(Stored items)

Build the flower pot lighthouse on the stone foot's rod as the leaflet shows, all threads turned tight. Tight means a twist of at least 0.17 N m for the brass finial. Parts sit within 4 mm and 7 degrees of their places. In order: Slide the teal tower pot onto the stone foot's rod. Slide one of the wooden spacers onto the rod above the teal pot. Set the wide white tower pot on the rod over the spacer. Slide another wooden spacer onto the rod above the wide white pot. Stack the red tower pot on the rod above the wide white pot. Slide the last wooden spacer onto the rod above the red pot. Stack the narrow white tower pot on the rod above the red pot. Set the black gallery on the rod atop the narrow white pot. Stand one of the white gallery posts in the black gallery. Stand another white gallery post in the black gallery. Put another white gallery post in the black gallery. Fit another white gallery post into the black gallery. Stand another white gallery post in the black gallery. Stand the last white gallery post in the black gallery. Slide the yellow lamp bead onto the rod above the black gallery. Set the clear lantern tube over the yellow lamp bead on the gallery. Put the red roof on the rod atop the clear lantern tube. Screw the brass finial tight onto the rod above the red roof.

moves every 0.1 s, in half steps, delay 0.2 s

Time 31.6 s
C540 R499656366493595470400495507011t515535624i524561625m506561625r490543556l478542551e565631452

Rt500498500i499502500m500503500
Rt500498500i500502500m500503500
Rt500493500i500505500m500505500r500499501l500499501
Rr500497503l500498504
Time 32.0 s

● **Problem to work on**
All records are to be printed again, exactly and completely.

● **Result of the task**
Build the flower pot lighthouse on the stone foot's rod as the leaflet shows, all threads turned tight. Tight means a twist of at least 0.17 N m for the brass finial. Parts sit within 4 mm and 7 degrees of their places. In order: Slide the teal tower pot onto the stone foot's rod. Slide one of the wooden spacers onto the rod above the teal pot. Set the wide white tower pot on the rod over the spacer. Slide another wooden spacer onto the rod above the wide white pot. Stack the red tower pot on the rod above the wide white pot. Slide the last wooden spacer onto the rod above the red pot. Stack the narrow white tower pot on the rod above the red pot. Set the black gallery on the rod atop the narrow white pot. Stand one of the white gallery posts in the black gallery. Stand another white gallery post in the black gallery. Put another white gallery post in the black gallery. Fit another white gallery post into the black gallery. Stand another white gallery post in the black gallery. Stand the last white gallery post in the black gallery. Slide the yellow lamp bead onto the rod above the black gallery. Set the clear lantern tube over the yellow lamp bead on the gallery. Put the red roof on the rod atop the clear lantern tube. Screw the brass finial tight onto the rod above the red roof.

moves every 0.1 s, in half steps, delay 0.2 s

Time 31.6 s
C540 R499656366493595470400495507011t515535624i524561625m506561625r490543556l478542551e565631452

Rt500498500i499502500m500503500
Rt500498500i500502500m500503500
Rt500493500i500505500m500505500r500499501l500499501
Rr500497503l500498504
Time 32.0 s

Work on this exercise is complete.